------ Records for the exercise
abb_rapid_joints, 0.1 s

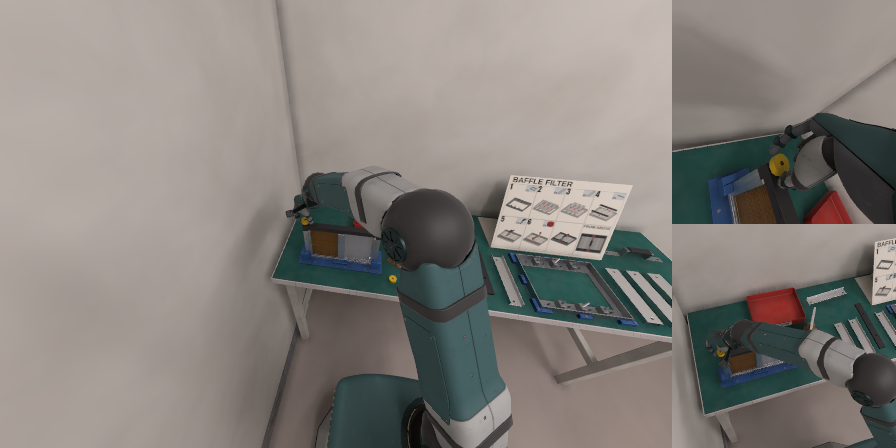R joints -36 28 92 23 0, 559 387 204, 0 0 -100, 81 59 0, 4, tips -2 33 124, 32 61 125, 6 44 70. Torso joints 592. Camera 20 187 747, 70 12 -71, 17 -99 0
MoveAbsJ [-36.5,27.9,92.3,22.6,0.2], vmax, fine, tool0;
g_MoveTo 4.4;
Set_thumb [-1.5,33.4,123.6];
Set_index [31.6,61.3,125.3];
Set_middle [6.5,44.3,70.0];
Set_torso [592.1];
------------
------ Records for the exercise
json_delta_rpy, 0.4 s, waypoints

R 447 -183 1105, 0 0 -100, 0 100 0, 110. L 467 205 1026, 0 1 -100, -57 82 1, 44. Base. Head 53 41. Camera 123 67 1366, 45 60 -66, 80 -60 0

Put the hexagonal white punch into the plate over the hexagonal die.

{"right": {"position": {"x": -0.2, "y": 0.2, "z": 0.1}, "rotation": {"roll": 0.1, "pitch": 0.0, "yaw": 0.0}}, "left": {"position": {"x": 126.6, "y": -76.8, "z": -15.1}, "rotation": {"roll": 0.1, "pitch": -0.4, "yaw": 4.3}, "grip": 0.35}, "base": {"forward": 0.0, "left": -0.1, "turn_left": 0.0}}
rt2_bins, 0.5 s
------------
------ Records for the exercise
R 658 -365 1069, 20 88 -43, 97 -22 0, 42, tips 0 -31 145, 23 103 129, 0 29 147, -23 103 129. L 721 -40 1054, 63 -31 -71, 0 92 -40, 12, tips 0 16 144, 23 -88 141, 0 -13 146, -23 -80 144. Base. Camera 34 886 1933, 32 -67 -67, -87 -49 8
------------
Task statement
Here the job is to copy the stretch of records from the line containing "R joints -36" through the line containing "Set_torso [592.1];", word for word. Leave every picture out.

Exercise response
R joints -36 28 92 23 0, 559 387 204, 0 0 -100, 81 59 0, 4, tips -2 33 124, 32 61 125, 6 44 70. Torso joints 592. Camera 20 187 747, 70 12 -71, 17 -99 0
MoveAbsJ [-36.5,27.9,92.3,22.6,0.2], vmax, fine, tool0;
g_MoveTo 4.4;
Set_thumb [-1.5,33.4,123.6];
Set_index [31.6,61.3,125.3];
Set_middle [6.5,44.3,70.0];
Set_torso [592.1];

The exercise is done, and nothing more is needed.